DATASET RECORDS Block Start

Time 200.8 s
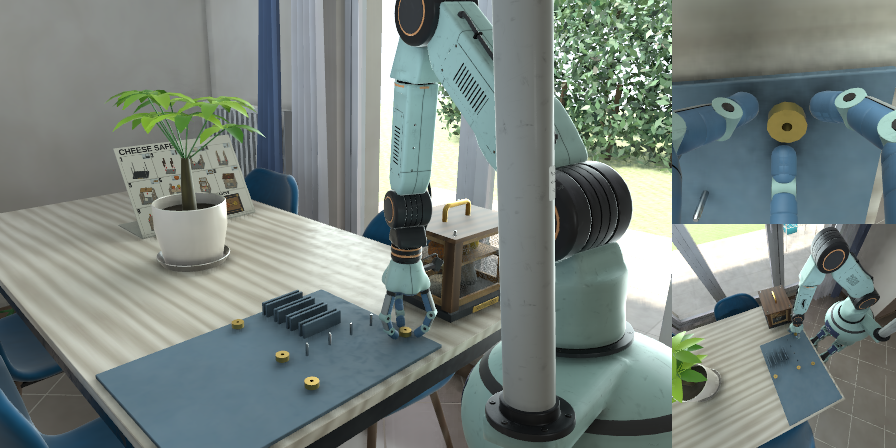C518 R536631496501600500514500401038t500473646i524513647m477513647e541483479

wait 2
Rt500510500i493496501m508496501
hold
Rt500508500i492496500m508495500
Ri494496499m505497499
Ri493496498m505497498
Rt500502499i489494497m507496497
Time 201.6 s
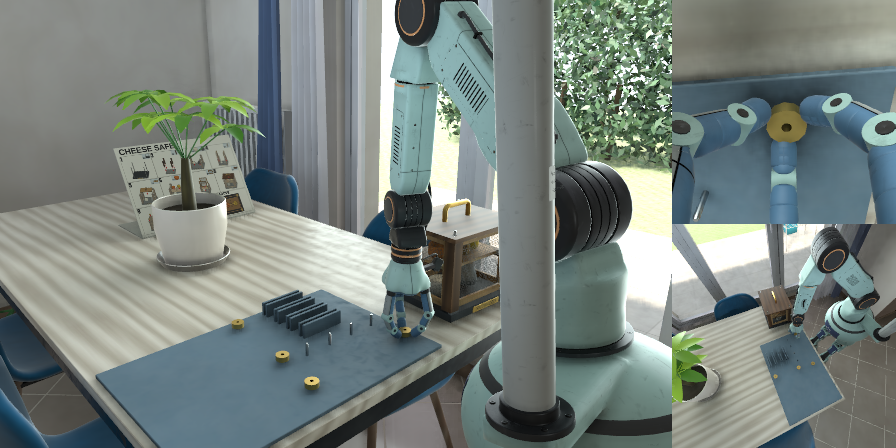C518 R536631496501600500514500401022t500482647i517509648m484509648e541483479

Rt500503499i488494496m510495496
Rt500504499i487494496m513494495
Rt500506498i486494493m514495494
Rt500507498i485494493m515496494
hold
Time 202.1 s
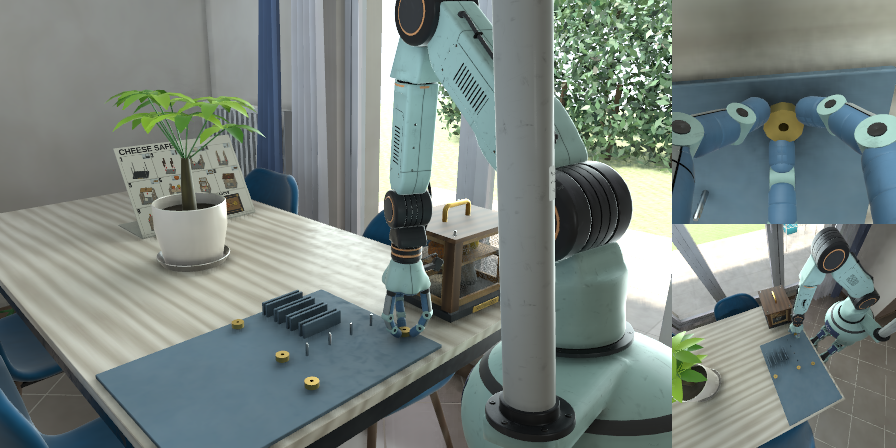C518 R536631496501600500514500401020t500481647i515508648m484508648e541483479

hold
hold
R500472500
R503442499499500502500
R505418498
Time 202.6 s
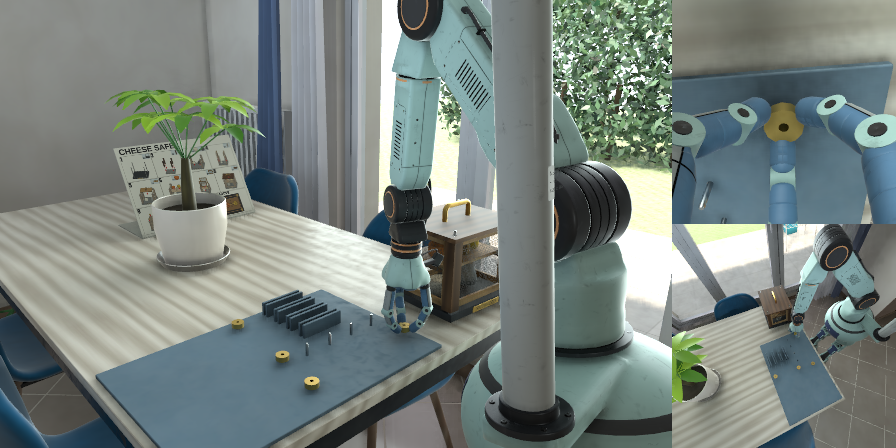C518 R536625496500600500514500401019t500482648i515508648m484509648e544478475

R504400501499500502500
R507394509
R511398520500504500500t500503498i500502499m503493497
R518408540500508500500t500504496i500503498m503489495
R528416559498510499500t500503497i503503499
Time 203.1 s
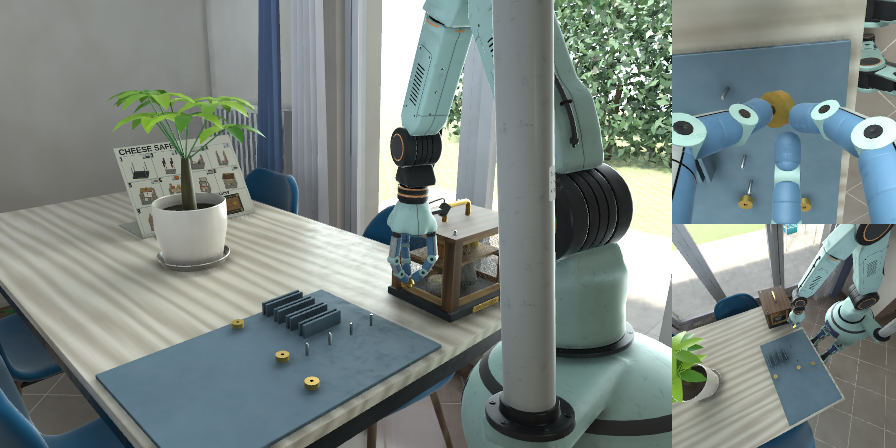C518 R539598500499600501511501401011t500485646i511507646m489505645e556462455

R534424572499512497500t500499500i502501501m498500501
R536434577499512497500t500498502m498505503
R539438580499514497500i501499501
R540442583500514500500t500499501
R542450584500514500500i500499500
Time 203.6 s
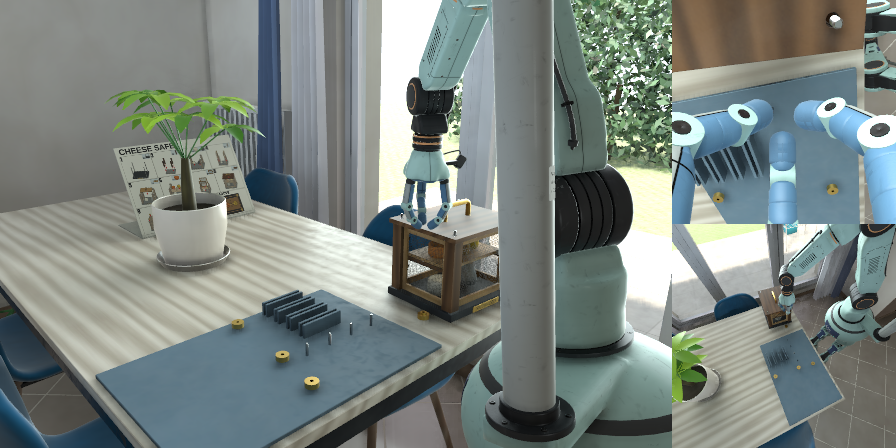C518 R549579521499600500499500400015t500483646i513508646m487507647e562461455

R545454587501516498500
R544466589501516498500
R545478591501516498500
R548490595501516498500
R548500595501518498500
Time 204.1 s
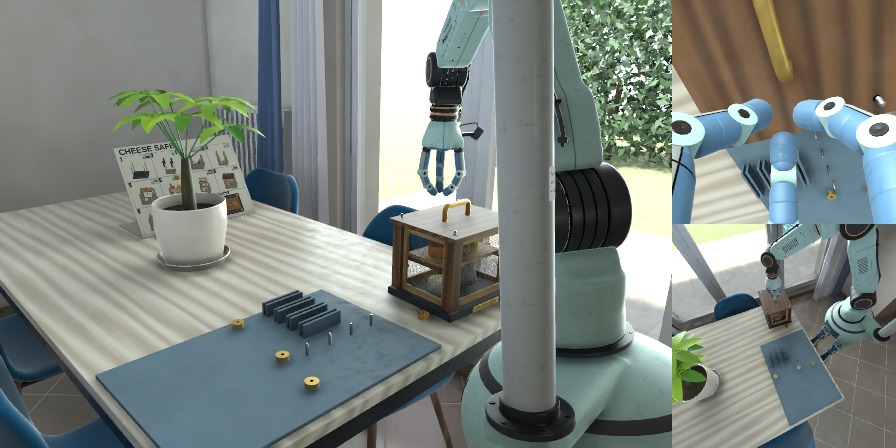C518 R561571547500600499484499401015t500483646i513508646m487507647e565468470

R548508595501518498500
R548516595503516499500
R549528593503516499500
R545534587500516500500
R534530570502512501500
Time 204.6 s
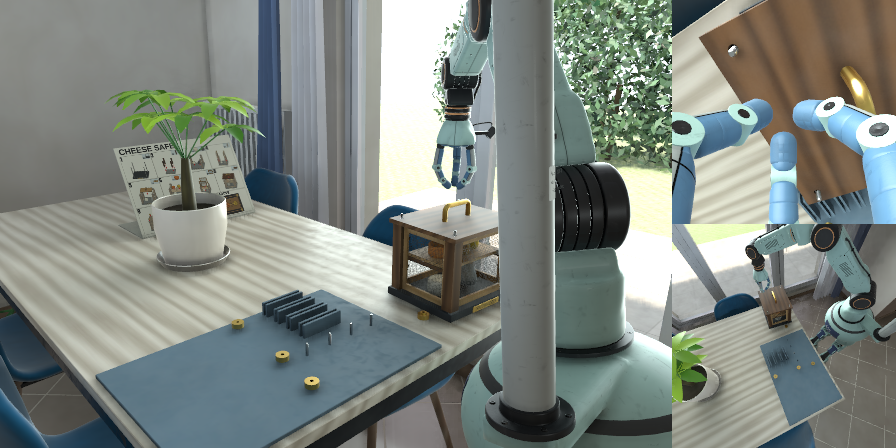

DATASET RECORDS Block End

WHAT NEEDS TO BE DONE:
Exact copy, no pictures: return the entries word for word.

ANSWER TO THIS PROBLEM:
Time 200.8 s
C518 R536631496501600500514500401038t500473646i524513647m477513647e541483479

wait 2
Rt500510500i493496501m508496501
hold
Rt500508500i492496500m508495500
Ri494496499m505497499
Ri493496498m505497498
Rt500502499i489494497m507496497
Time 201.6 s
C518 R536631496501600500514500401022t500482647i517509648m484509648e541483479

Rt500503499i488494496m510495496
Rt500504499i487494496m513494495
Rt500506498i486494493m514495494
Rt500507498i485494493m515496494
hold
Time 202.1 s
C518 R536631496501600500514500401020t500481647i515508648m484508648e541483479

hold
hold
R500472500
R503442499499500502500
R505418498
Time 202.6 s
C518 R536625496500600500514500401019t500482648i515508648m484509648e544478475

R504400501499500502500
R507394509
R511398520500504500500t500503498i500502499m503493497
R518408540500508500500t500504496i500503498m503489495
R528416559498510499500t500503497i503503499
Time 203.1 s
C518 R539598500499600501511501401011t500485646i511507646m489505645e556462455

R534424572499512497500t500499500i502501501m498500501
R536434577499512497500t500498502m498505503
R539438580499514497500i501499501
R540442583500514500500t500499501
R542450584500514500500i500499500
Time 203.6 s
C518 R549579521499600500499500400015t500483646i513508646m487507647e562461455

R545454587501516498500
R544466589501516498500
R545478591501516498500
R548490595501516498500
R548500595501518498500
Time 204.1 s
C518 R561571547500600499484499401015t500483646i513508646m487507647e565468470

R548508595501518498500
R548516595503516499500
R549528593503516499500
R545534587500516500500
R534530570502512501500
Time 204.6 s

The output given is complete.